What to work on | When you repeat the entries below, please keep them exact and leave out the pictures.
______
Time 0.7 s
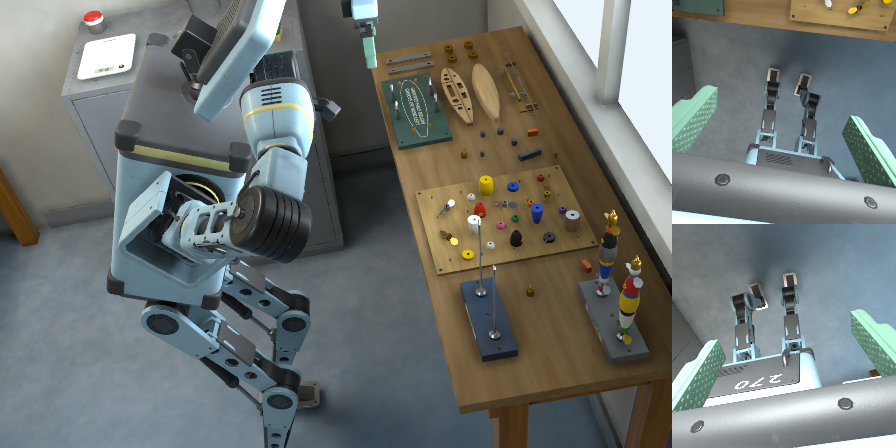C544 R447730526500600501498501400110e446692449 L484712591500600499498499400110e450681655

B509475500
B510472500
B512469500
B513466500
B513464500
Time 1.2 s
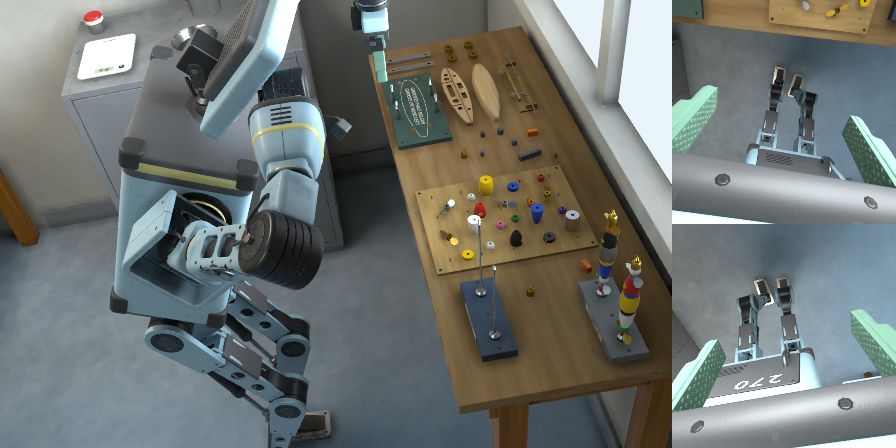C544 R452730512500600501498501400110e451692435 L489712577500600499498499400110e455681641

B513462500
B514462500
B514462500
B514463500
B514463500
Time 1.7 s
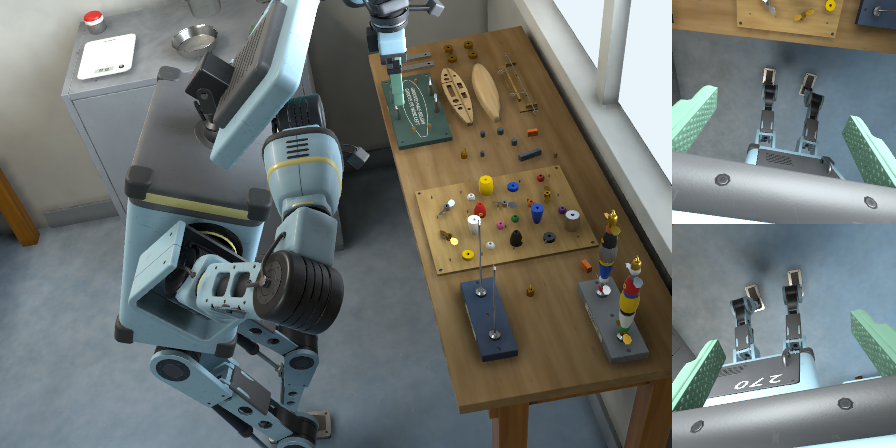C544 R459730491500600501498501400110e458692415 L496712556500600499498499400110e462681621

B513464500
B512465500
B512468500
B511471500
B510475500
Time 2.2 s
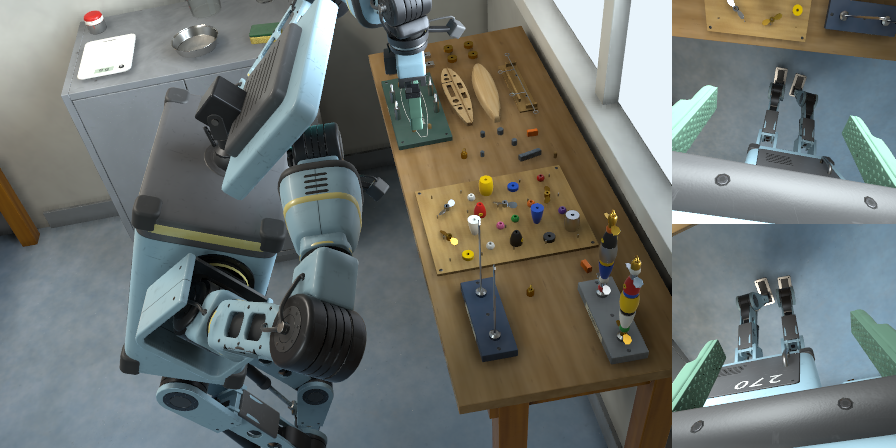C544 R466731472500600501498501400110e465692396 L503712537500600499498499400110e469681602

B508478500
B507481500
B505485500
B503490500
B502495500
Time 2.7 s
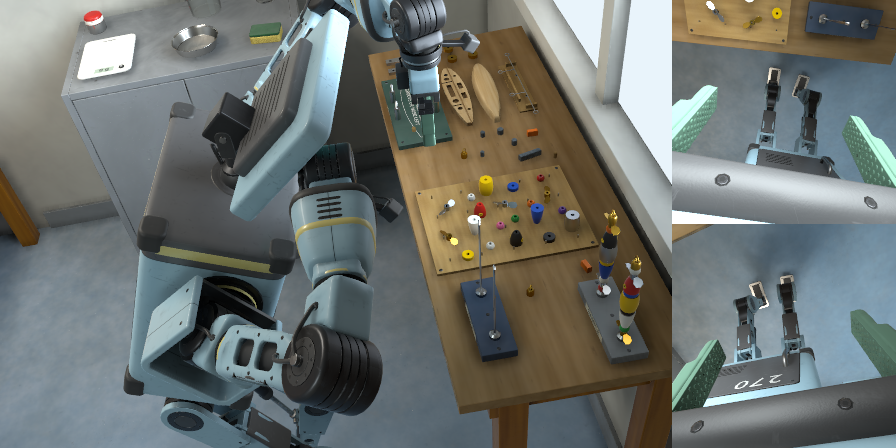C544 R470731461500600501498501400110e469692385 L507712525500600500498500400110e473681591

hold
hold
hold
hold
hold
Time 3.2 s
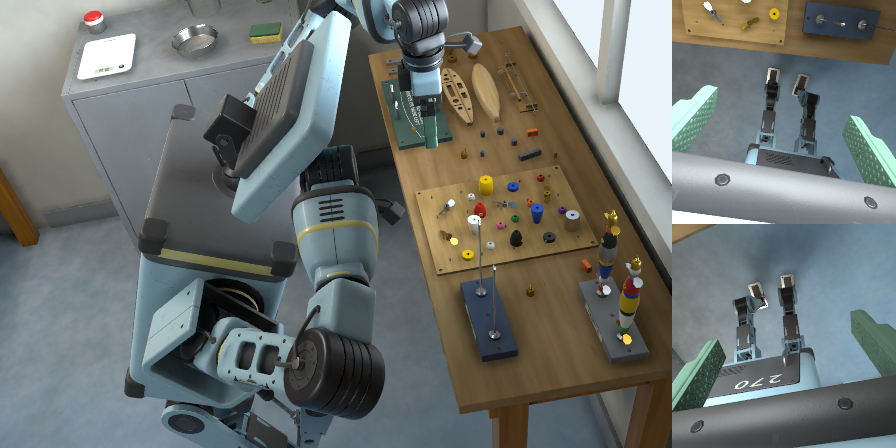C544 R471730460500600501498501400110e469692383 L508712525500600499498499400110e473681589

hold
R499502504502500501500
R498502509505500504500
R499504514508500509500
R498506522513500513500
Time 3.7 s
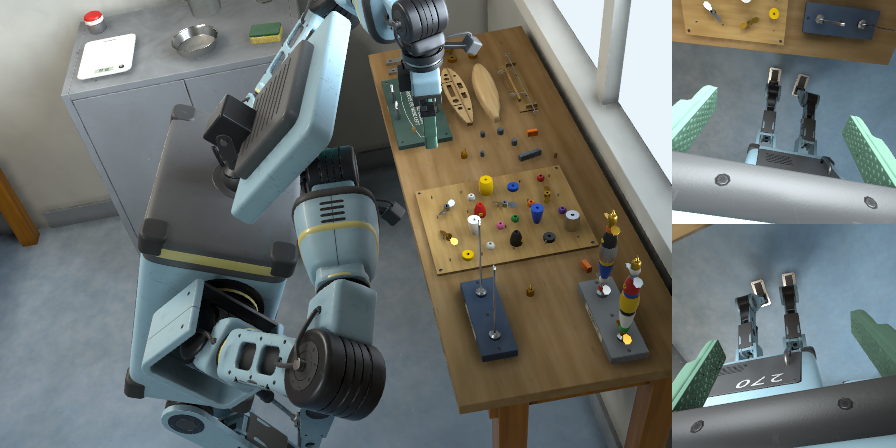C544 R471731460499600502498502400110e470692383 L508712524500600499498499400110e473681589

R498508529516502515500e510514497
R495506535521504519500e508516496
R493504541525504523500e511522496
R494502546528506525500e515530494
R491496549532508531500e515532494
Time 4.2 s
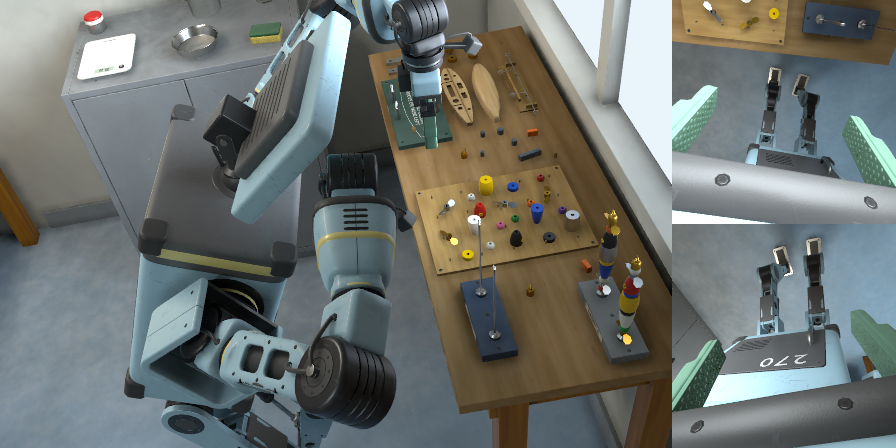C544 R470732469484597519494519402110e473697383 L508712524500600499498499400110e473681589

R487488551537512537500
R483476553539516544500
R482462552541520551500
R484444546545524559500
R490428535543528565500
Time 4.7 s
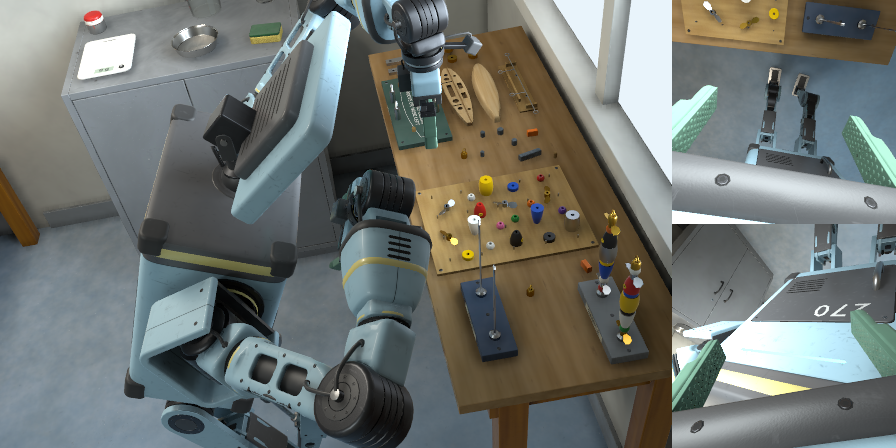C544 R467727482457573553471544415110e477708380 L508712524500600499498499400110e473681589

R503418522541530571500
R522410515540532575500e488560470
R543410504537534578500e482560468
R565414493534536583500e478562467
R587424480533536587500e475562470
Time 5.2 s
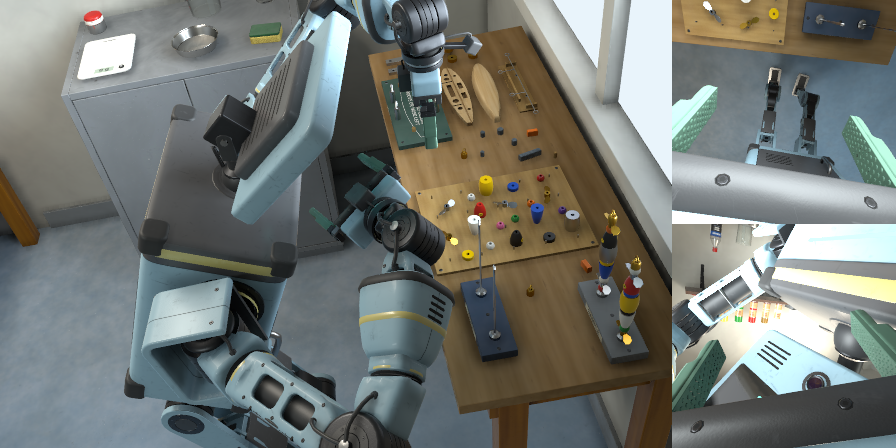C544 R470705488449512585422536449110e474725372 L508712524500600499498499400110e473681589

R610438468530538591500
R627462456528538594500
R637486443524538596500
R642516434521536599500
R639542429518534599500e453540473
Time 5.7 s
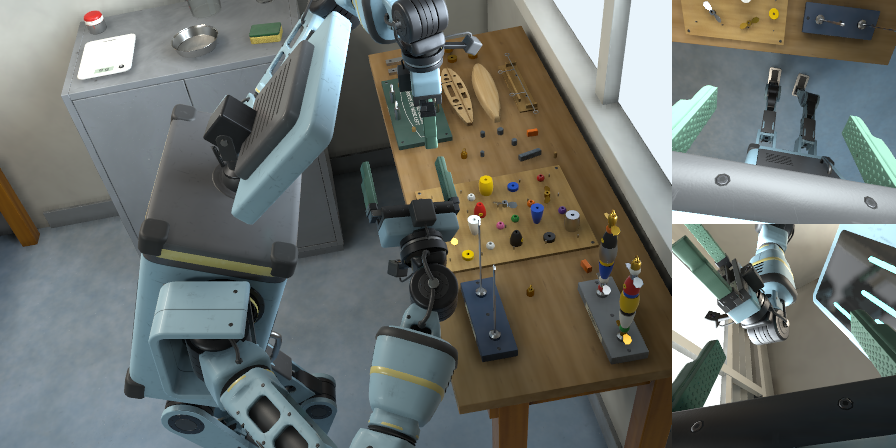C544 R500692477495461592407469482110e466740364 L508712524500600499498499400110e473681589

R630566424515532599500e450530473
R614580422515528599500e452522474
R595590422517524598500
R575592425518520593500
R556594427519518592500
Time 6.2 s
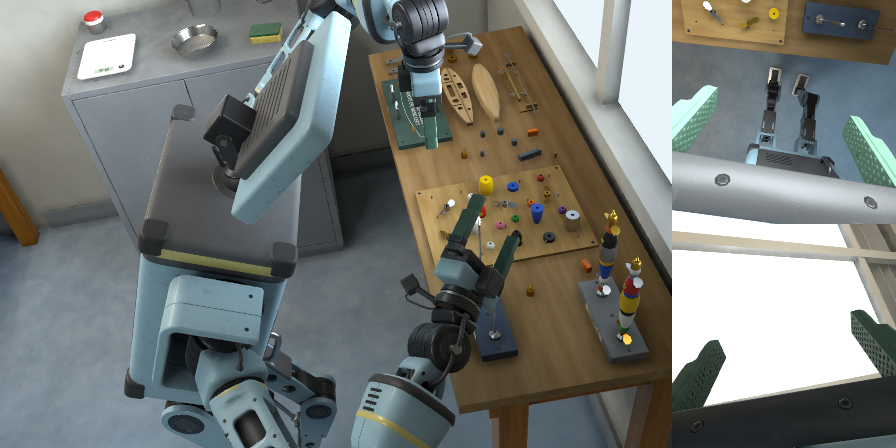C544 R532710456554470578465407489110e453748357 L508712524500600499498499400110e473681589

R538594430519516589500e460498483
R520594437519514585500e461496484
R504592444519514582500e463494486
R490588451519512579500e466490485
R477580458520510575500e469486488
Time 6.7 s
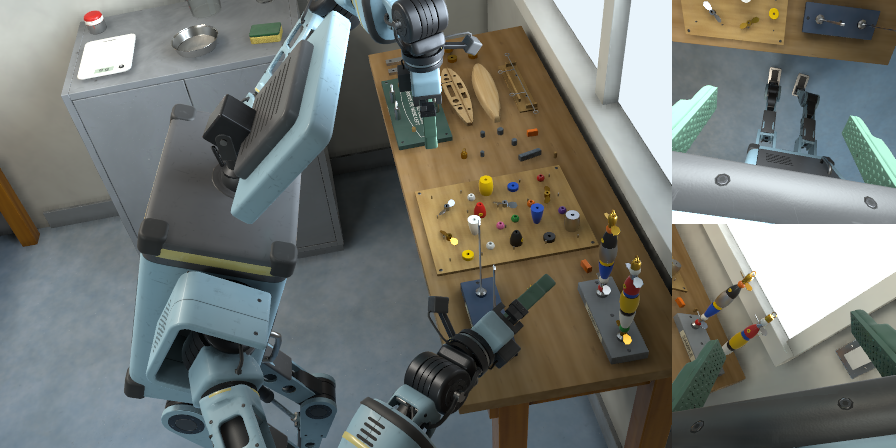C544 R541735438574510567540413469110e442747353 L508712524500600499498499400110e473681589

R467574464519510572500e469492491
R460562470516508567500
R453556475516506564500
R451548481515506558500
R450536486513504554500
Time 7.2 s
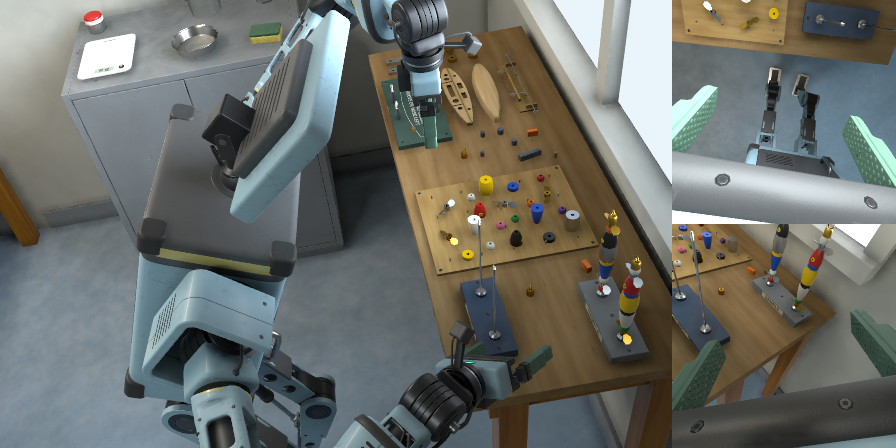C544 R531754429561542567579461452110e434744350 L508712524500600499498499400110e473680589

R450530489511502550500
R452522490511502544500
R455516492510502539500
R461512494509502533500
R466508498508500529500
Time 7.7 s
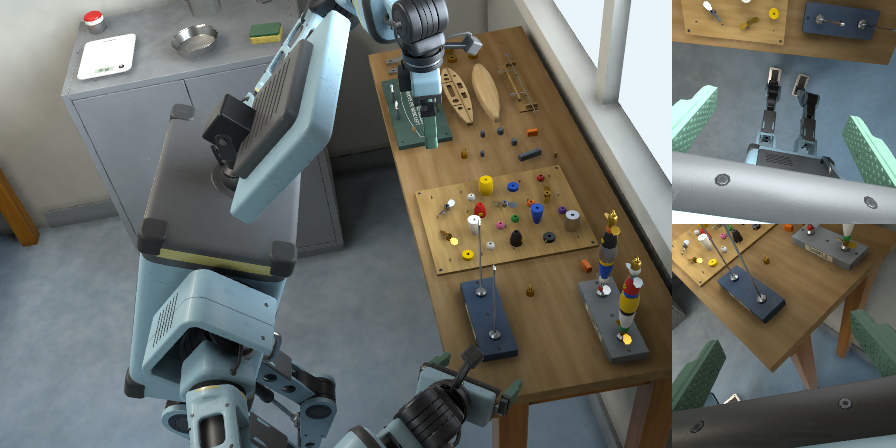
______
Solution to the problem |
Time 0.7 s
C544 R447730526500600501498501400110e446692449 L484712591500600499498499400110e450681655

B509475500
B510472500
B512469500
B513466500
B513464500
Time 1.2 s
C544 R452730512500600501498501400110e451692435 L489712577500600499498499400110e455681641

B513462500
B514462500
B514462500
B514463500
B514463500
Time 1.7 s
C544 R459730491500600501498501400110e458692415 L496712556500600499498499400110e462681621

B513464500
B512465500
B512468500
B511471500
B510475500
Time 2.2 s
C544 R466731472500600501498501400110e465692396 L503712537500600499498499400110e469681602

B508478500
B507481500
B505485500
B503490500
B502495500
Time 2.7 s
C544 R470731461500600501498501400110e469692385 L507712525500600500498500400110e473681591

hold
hold
hold
hold
hold
Time 3.2 s
C544 R471730460500600501498501400110e469692383 L508712525500600499498499400110e473681589

hold
R499502504502500501500
R498502509505500504500
R499504514508500509500
R498506522513500513500
Time 3.7 s
C544 R471731460499600502498502400110e470692383 L508712524500600499498499400110e473681589

R498508529516502515500e510514497
R495506535521504519500e508516496
R493504541525504523500e511522496
R494502546528506525500e515530494
R491496549532508531500e515532494
Time 4.2 s
C544 R470732469484597519494519402110e473697383 L508712524500600499498499400110e473681589

R487488551537512537500
R483476553539516544500
R482462552541520551500
R484444546545524559500
R490428535543528565500
Time 4.7 s
C544 R467727482457573553471544415110e477708380 L508712524500600499498499400110e473681589

R503418522541530571500
R522410515540532575500e488560470
R543410504537534578500e482560468
R565414493534536583500e478562467
R587424480533536587500e475562470
Time 5.2 s
C544 R470705488449512585422536449110e474725372 L508712524500600499498499400110e473681589

R610438468530538591500
R627462456528538594500
R637486443524538596500
R642516434521536599500
R639542429518534599500e453540473
Time 5.7 s
C544 R500692477495461592407469482110e466740364 L508712524500600499498499400110e473681589

R630566424515532599500e450530473
R614580422515528599500e452522474
R595590422517524598500
R575592425518520593500
R556594427519518592500
Time 6.2 s
C544 R532710456554470578465407489110e453748357 L508712524500600499498499400110e473681589

R538594430519516589500e460498483
R520594437519514585500e461496484
R504592444519514582500e463494486
R490588451519512579500e466490485
R477580458520510575500e469486488
Time 6.7 s
C544 R541735438574510567540413469110e442747353 L508712524500600499498499400110e473681589

R467574464519510572500e469492491
R460562470516508567500
R453556475516506564500
R451548481515506558500
R450536486513504554500
Time 7.2 s
C544 R531754429561542567579461452110e434744350 L508712524500600499498499400110e473680589

R450530489511502550500
R452522490511502544500
R455516492510502539500
R461512494509502533500
R466508498508500529500
Time 7.7 s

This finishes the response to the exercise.